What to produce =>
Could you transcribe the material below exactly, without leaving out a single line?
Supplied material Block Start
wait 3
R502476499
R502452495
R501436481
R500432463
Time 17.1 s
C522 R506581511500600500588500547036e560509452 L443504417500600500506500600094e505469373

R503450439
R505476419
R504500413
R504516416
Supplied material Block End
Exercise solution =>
wait 3
R502476499
R502452495
R501436481
R500432463
Time 17.1 s
C522 R506581511500600500588500547036e560509452 L443504417500600500506500600094e505469373

R503450439
R505476419
R504500413
R504516416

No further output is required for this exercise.